R training opportunities

Exploring Chi-square and correlation in R

This hands-on training is designed to familiarise you with the data analysis environment of the R programming. In this session, we will traverse into the realm of inferential statistics, beginning with correlation and reliability. We will present a brief conceptual overview and the R procedures for computing reliability and correlation (Pearson’s r, Spearman’s Rho and Kendall’s tau) in real world datasets.

You'll learn:

  • Obtain inferential statistics and assess data normality
  • Manipulate data and create graphs
  • Perform Chi-Square tests (Goodness of Fit test and Test of Independence)
  • Perform correlations on continuous and categorical data (Pearson’s r, Spearman’s Rho and Kendall’s tau)

Prerequisites:

This course assumes familiarity with R and RStudio. You should have a good understanding of R syntax and basic programming concepts, as well as familiarity with data manipulation (dplyr) and visualisation (ggplot2 package).

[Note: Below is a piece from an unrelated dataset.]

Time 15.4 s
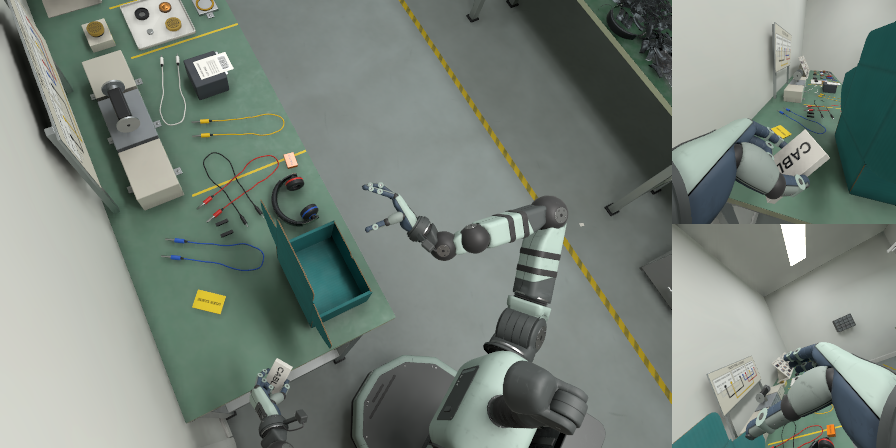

Please consider attending Intersect’s following courses to get up to speed: Learn to Program: R Data Manipulation and Visualisation in R 

Tuesday 14 November, 9.30 am to 12.30 pm: Register here.

Traversing t tests in R

The primary goal of this workshop is to familiarise you with basic statistical concepts in R from reading in and manipulating data, checking assumptions, statistical tests and visualisations. This is not an advanced statistics course, but is instead designed to gently introduce you to statistical comparisons and hypothesis testing in R.

You'll learn:

  • Read in and manipulate data
  • Check assumptions of t tests
  • Perform one-sample t tests
  • Perform two-sample t tests (Independent-samples, Paired-samples)
  • Perform nonparametric t tests (One-sample Wilcoxon Signed Rank test, Independent-samples Mann-Whitney U test)

Prerequisites:

This course assumes familiarity with R and RStudio. You should have a good understanding of R syntax and basic programming concepts. Please consider attending Intersect’s following courses to get up to speed: Learn to Program: R Data Manipulation and Visualisation in R 

Wednesday 15 November 9.30 am to 12.30 pm: Register here.

Exploring ANOVAs in R

This half-day course covers one and two-way Analyses of Variance (ANOVA) and their non-parametric counterparts in R. To better understand the tests, assumptions and associated concepts, we will be using a dataset containing the Mathematics scores of secondary students. This dataset also includes information regarding their mother’s and father’s jobs and education levels, the number of hours dedicated to study, and time spent commuting to and from school. Lifestyle information about alcohol consumption habits, whether the students have quality relationships with their families and whether they have free time after school is included in this dataset.

You'll learn:

  • Basic statistical theory behind ANOVAs
  • How to check that the data meets the assumptions
  • One-way ANOVA in R and post-hoc analysis
  • Two-way ANOVA plus interaction effects and post-hoc analysis
  • Non-parametric alternatives to one and two-way ANOVA

Prerequisites:

This course assumes an intermediate level of programming proficiency, plus familiarity with the syntax and functions of the dplyr and ggplot2 packages. Experience navigating the RStudio integrated development environment (IDE) is also required.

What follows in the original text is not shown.